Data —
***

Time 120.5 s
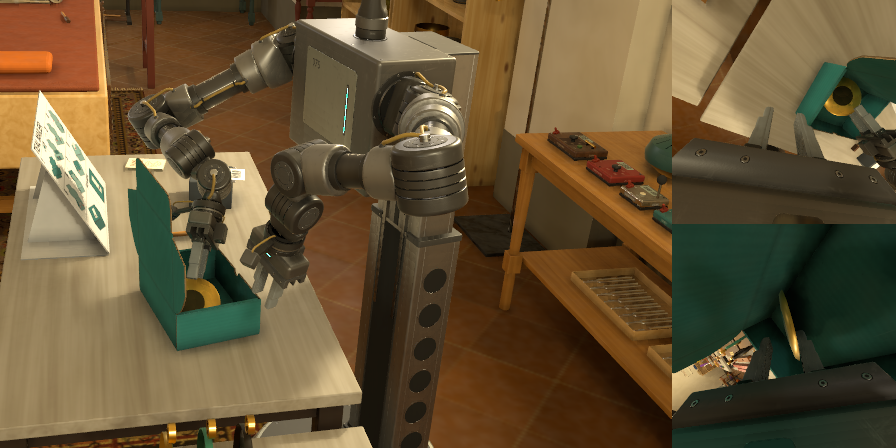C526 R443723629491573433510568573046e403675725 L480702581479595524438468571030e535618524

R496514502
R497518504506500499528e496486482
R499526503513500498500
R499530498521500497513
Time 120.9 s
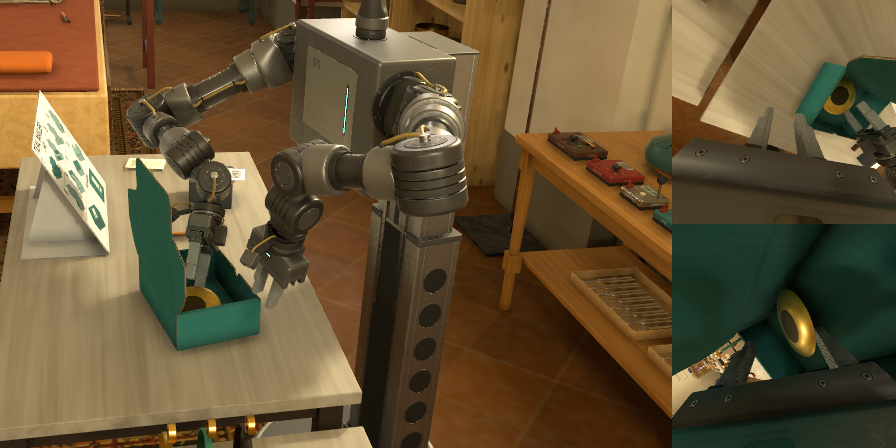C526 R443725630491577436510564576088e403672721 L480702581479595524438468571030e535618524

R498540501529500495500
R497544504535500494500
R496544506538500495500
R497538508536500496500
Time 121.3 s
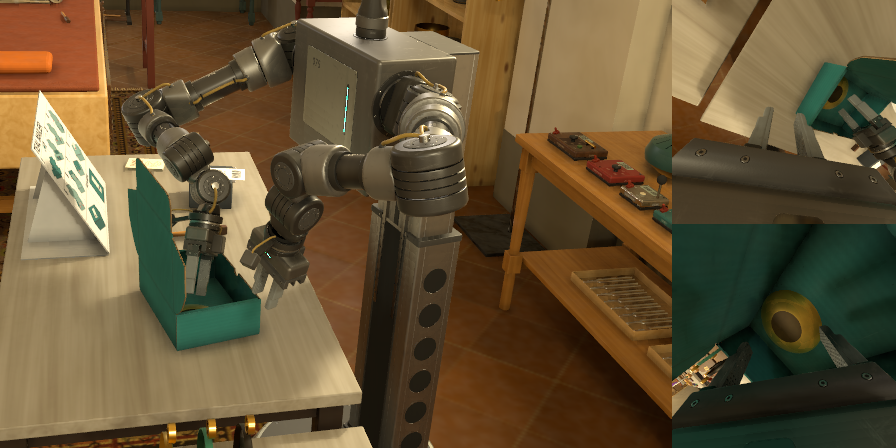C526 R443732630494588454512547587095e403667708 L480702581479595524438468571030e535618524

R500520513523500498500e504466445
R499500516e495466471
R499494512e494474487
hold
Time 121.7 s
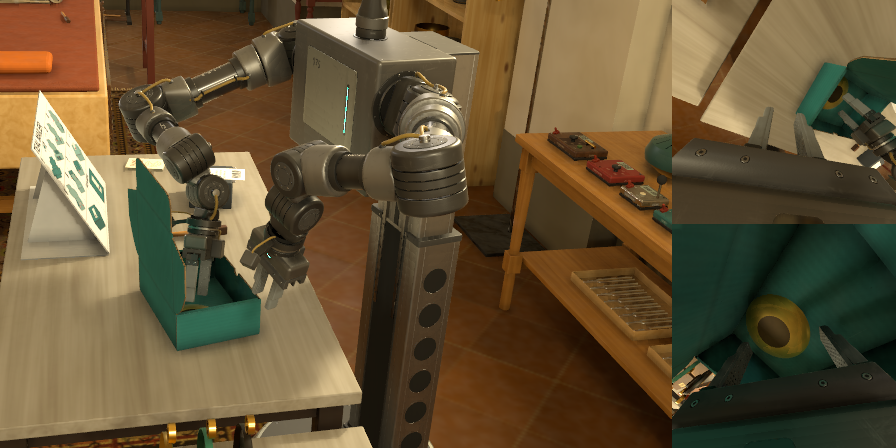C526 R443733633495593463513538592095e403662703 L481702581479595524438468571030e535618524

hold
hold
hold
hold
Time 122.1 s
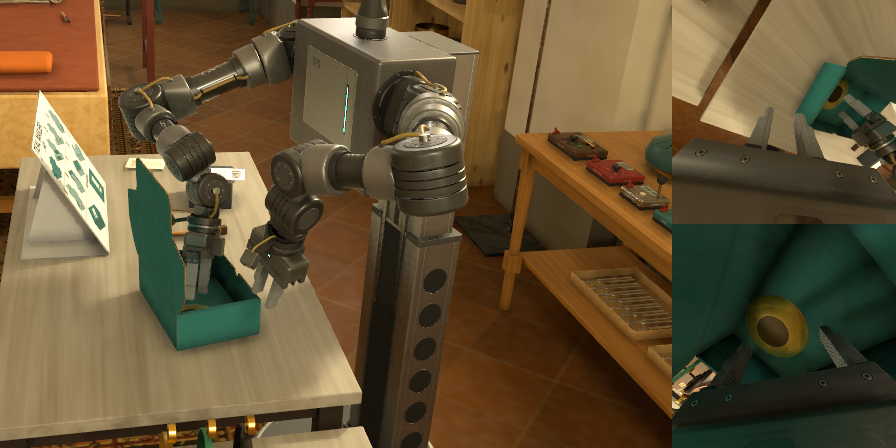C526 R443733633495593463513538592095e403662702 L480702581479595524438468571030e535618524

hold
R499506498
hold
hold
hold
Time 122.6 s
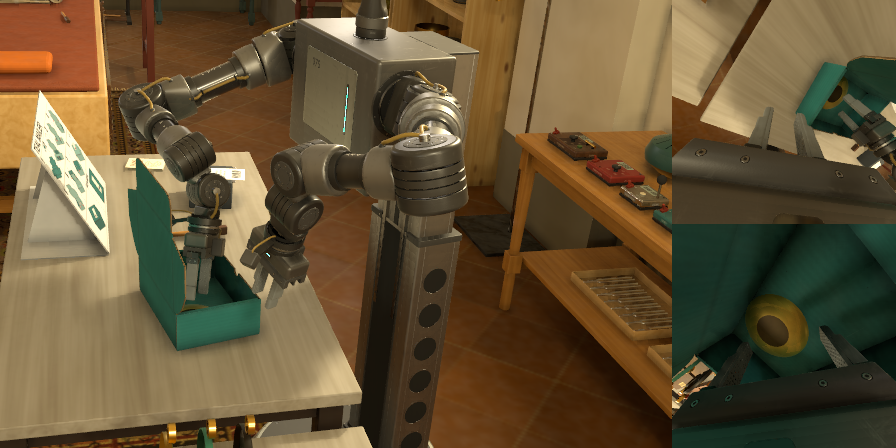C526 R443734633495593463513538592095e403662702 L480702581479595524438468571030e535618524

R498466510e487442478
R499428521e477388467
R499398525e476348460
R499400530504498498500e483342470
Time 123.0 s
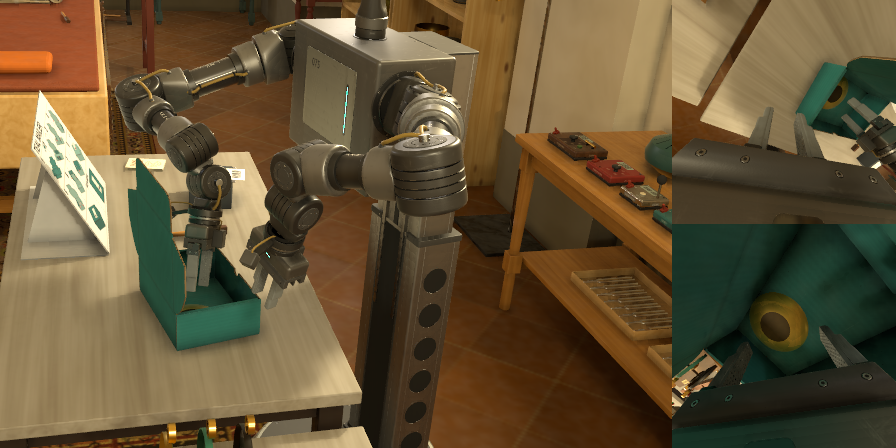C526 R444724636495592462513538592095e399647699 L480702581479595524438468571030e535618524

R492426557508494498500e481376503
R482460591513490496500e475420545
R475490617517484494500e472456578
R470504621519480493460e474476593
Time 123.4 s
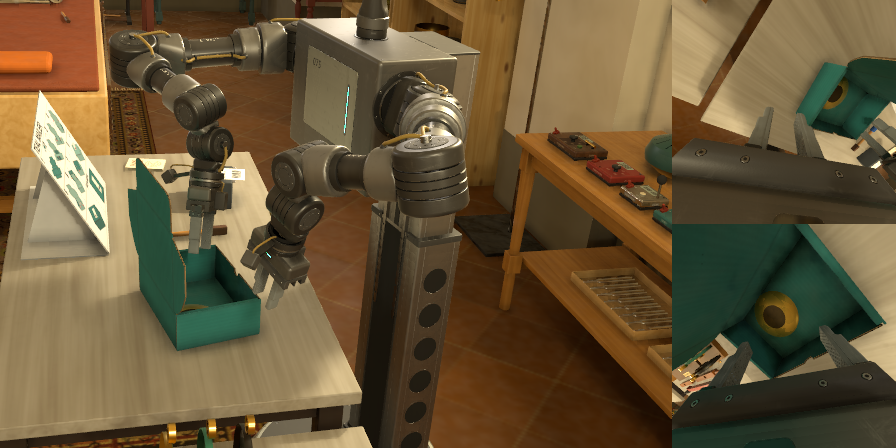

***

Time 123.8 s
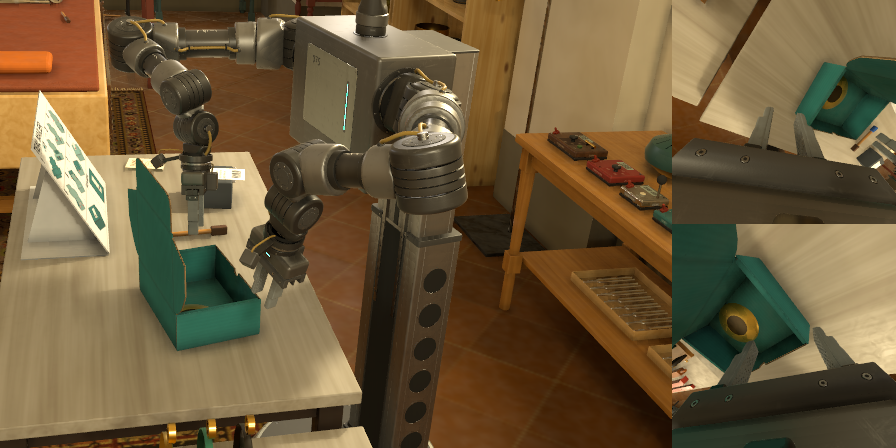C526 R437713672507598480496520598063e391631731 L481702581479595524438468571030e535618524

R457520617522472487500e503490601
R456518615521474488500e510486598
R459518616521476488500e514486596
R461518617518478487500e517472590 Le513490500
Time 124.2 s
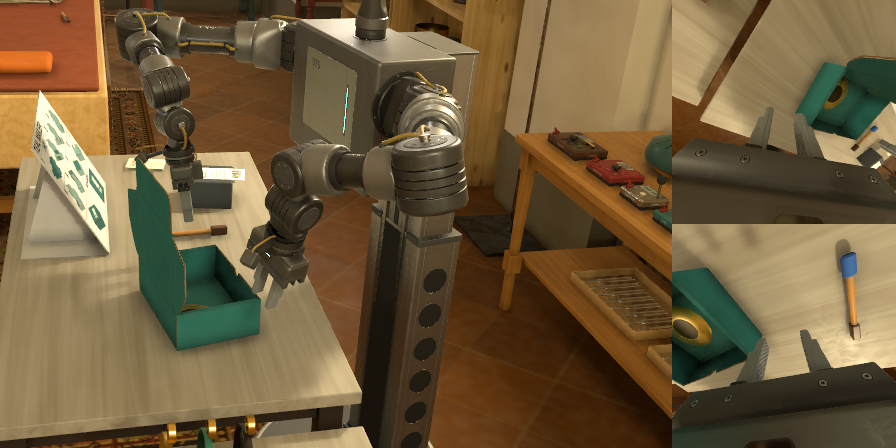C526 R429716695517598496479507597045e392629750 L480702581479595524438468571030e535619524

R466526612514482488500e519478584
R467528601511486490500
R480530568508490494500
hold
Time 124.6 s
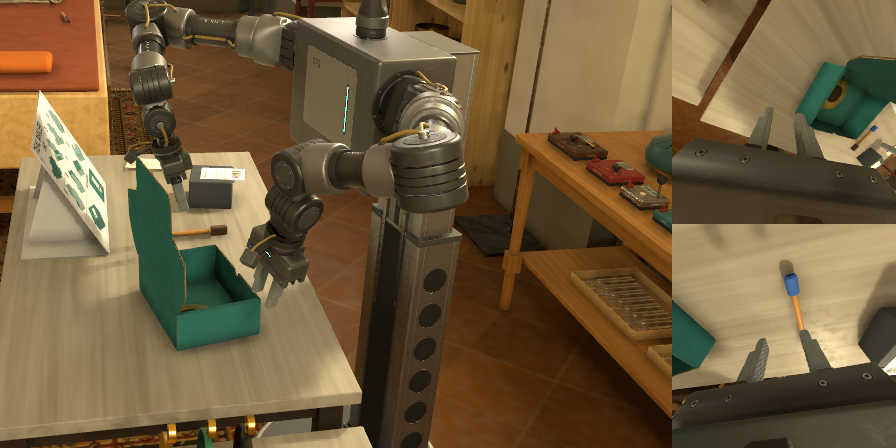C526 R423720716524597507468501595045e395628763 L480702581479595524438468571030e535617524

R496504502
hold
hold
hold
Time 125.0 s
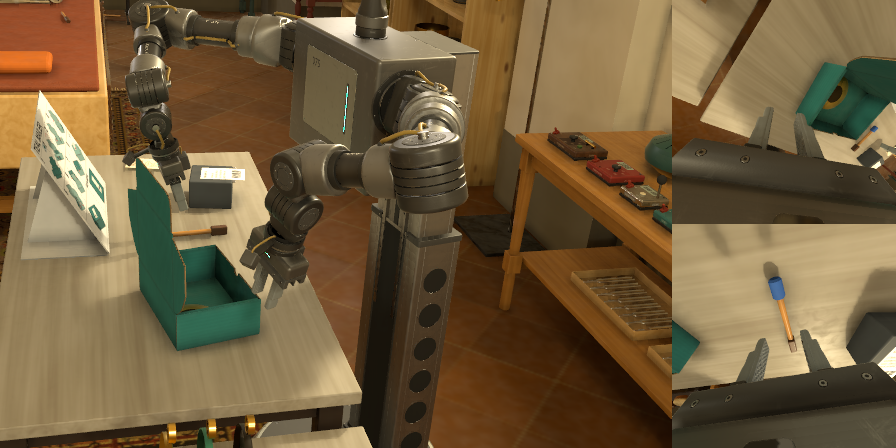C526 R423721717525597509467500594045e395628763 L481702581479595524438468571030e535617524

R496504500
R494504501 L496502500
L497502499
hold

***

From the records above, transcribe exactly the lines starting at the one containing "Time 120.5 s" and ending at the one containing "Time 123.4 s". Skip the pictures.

Time 120.5 s
C526 R443723629491573433510568573046e403675725 L480702581479595524438468571030e535618524

R496514502
R497518504506500499528e496486482
R499526503513500498500
R499530498521500497513
Time 120.9 s
C526 R443725630491577436510564576088e403672721 L480702581479595524438468571030e535618524

R498540501529500495500
R497544504535500494500
R496544506538500495500
R497538508536500496500
Time 121.3 s
C526 R443732630494588454512547587095e403667708 L480702581479595524438468571030e535618524

R500520513523500498500e504466445
R499500516e495466471
R499494512e494474487
hold
Time 121.7 s
C526 R443733633495593463513538592095e403662703 L481702581479595524438468571030e535618524

hold
hold
hold
hold
Time 122.1 s
C526 R443733633495593463513538592095e403662702 L480702581479595524438468571030e535618524

hold
R499506498
hold
hold
hold
Time 122.6 s
C526 R443734633495593463513538592095e403662702 L480702581479595524438468571030e535618524

R498466510e487442478
R499428521e477388467
R499398525e476348460
R499400530504498498500e483342470
Time 123.0 s
C526 R444724636495592462513538592095e399647699 L480702581479595524438468571030e535618524

R492426557508494498500e481376503
R482460591513490496500e475420545
R475490617517484494500e472456578
R470504621519480493460e474476593
Time 123.4 s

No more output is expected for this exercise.